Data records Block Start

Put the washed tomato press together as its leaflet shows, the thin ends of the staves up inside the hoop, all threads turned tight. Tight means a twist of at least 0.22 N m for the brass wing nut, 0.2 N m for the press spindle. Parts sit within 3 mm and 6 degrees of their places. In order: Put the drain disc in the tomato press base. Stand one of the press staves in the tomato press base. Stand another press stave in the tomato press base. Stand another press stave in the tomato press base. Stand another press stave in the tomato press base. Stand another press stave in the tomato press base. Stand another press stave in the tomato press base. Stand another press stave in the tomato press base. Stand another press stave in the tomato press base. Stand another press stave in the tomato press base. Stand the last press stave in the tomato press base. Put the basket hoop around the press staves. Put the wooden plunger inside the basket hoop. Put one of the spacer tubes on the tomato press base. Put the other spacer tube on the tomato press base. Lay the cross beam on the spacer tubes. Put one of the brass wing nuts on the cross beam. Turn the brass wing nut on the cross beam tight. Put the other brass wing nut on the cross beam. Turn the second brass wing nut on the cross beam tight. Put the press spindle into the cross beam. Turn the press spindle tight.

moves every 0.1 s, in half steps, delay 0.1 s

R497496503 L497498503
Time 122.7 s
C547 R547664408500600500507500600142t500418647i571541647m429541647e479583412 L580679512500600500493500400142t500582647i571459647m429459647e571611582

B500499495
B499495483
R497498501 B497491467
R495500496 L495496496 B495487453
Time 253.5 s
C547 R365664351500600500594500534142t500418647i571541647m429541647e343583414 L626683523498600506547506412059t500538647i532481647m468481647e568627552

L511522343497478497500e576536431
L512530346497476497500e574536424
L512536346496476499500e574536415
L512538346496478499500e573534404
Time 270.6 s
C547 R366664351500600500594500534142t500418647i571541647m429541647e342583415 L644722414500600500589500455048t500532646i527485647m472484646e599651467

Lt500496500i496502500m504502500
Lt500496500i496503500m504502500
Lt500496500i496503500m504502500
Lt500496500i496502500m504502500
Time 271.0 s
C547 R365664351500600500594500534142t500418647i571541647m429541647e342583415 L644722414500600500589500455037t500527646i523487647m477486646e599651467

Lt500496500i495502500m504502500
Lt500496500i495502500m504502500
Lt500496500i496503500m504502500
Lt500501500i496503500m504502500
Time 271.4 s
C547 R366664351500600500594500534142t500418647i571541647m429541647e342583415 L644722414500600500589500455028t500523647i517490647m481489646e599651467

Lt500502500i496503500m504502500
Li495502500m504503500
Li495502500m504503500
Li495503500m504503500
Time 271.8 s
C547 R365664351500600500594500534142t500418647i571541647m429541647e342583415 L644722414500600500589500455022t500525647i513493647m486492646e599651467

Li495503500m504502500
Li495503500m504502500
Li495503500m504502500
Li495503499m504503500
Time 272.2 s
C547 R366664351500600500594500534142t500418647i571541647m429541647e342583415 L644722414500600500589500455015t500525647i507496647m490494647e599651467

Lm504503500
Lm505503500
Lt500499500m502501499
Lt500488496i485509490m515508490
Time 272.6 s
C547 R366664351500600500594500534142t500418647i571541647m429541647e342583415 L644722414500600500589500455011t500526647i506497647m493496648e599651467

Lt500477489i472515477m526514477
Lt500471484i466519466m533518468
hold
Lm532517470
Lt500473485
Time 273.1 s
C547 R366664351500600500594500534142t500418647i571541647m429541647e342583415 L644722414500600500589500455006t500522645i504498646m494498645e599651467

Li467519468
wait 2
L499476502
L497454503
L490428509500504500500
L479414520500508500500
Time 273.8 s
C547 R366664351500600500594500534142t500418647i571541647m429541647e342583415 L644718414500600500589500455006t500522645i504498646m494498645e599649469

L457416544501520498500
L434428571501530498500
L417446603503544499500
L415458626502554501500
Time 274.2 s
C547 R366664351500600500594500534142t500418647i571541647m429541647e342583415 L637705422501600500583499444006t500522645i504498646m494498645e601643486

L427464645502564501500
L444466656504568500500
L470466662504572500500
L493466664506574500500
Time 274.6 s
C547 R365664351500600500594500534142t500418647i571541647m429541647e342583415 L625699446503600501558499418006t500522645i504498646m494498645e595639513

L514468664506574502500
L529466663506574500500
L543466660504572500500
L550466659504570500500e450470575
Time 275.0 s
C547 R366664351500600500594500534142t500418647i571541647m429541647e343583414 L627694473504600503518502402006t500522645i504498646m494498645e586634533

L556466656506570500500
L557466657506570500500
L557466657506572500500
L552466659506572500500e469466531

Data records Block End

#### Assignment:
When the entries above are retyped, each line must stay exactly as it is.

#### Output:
Put the washed tomato press together as its leaflet shows, the thin ends of the staves up inside the hoop, all threads turned tight. Tight means a twist of at least 0.22 N m for the brass wing nut, 0.2 N m for the press spindle. Parts sit within 3 mm and 6 degrees of their places. In order: Put the drain disc in the tomato press base. Stand one of the press staves in the tomato press base. Stand another press stave in the tomato press base. Stand another press stave in the tomato press base. Stand another press stave in the tomato press base. Stand another press stave in the tomato press base. Stand another press stave in the tomato press base. Stand another press stave in the tomato press base. Stand another press stave in the tomato press base. Stand another press stave in the tomato press base. Stand the last press stave in the tomato press base. Put the basket hoop around the press staves. Put the wooden plunger inside the basket hoop. Put one of the spacer tubes on the tomato press base. Put the other spacer tube on the tomato press base. Lay the cross beam on the spacer tubes. Put one of the brass wing nuts on the cross beam. Turn the brass wing nut on the cross beam tight. Put the other brass wing nut on the cross beam. Turn the second brass wing nut on the cross beam tight. Put the press spindle into the cross beam. Turn the press spindle tight.

moves every 0.1 s, in half steps, delay 0.1 s

R497496503 L497498503
Time 122.7 s
C547 R547664408500600500507500600142t500418647i571541647m429541647e479583412 L580679512500600500493500400142t500582647i571459647m429459647e571611582

B500499495
B499495483
R497498501 B497491467
R495500496 L495496496 B495487453
Time 253.5 s
C547 R365664351500600500594500534142t500418647i571541647m429541647e343583414 L626683523498600506547506412059t500538647i532481647m468481647e568627552

L511522343497478497500e576536431
L512530346497476497500e574536424
L512536346496476499500e574536415
L512538346496478499500e573534404
Time 270.6 s
C547 R366664351500600500594500534142t500418647i571541647m429541647e342583415 L644722414500600500589500455048t500532646i527485647m472484646e599651467

Lt500496500i496502500m504502500
Lt500496500i496503500m504502500
Lt500496500i496503500m504502500
Lt500496500i496502500m504502500
Time 271.0 s
C547 R365664351500600500594500534142t500418647i571541647m429541647e342583415 L644722414500600500589500455037t500527646i523487647m477486646e599651467

Lt500496500i495502500m504502500
Lt500496500i495502500m504502500
Lt500496500i496503500m504502500
Lt500501500i496503500m504502500
Time 271.4 s
C547 R366664351500600500594500534142t500418647i571541647m429541647e342583415 L644722414500600500589500455028t500523647i517490647m481489646e599651467

Lt500502500i496503500m504502500
Li495502500m504503500
Li495502500m504503500
Li495503500m504503500
Time 271.8 s
C547 R365664351500600500594500534142t500418647i571541647m429541647e342583415 L644722414500600500589500455022t500525647i513493647m486492646e599651467

Li495503500m504502500
Li495503500m504502500
Li495503500m504502500
Li495503499m504503500
Time 272.2 s
C547 R366664351500600500594500534142t500418647i571541647m429541647e342583415 L644722414500600500589500455015t500525647i507496647m490494647e599651467

Lm504503500
Lm505503500
Lt500499500m502501499
Lt500488496i485509490m515508490
Time 272.6 s
C547 R366664351500600500594500534142t500418647i571541647m429541647e342583415 L644722414500600500589500455011t500526647i506497647m493496648e599651467

Lt500477489i472515477m526514477
Lt500471484i466519466m533518468
hold
Lm532517470
Lt500473485
Time 273.1 s
C547 R366664351500600500594500534142t500418647i571541647m429541647e342583415 L644722414500600500589500455006t500522645i504498646m494498645e599651467

Li467519468
wait 2
L499476502
L497454503
L490428509500504500500
L479414520500508500500
Time 273.8 s
C547 R366664351500600500594500534142t500418647i571541647m429541647e342583415 L644718414500600500589500455006t500522645i504498646m494498645e599649469

L457416544501520498500
L434428571501530498500
L417446603503544499500
L415458626502554501500
Time 274.2 s
C547 R366664351500600500594500534142t500418647i571541647m429541647e342583415 L637705422501600500583499444006t500522645i504498646m494498645e601643486

L427464645502564501500
L444466656504568500500
L470466662504572500500
L493466664506574500500
Time 274.6 s
C547 R365664351500600500594500534142t500418647i571541647m429541647e342583415 L625699446503600501558499418006t500522645i504498646m494498645e595639513

L514468664506574502500
L529466663506574500500
L543466660504572500500
L550466659504570500500e450470575
Time 275.0 s
C547 R366664351500600500594500534142t500418647i571541647m429541647e343583414 L627694473504600503518502402006t500522645i504498646m494498645e586634533

L556466656506570500500
L557466657506570500500
L557466657506572500500
L552466659506572500500e469466531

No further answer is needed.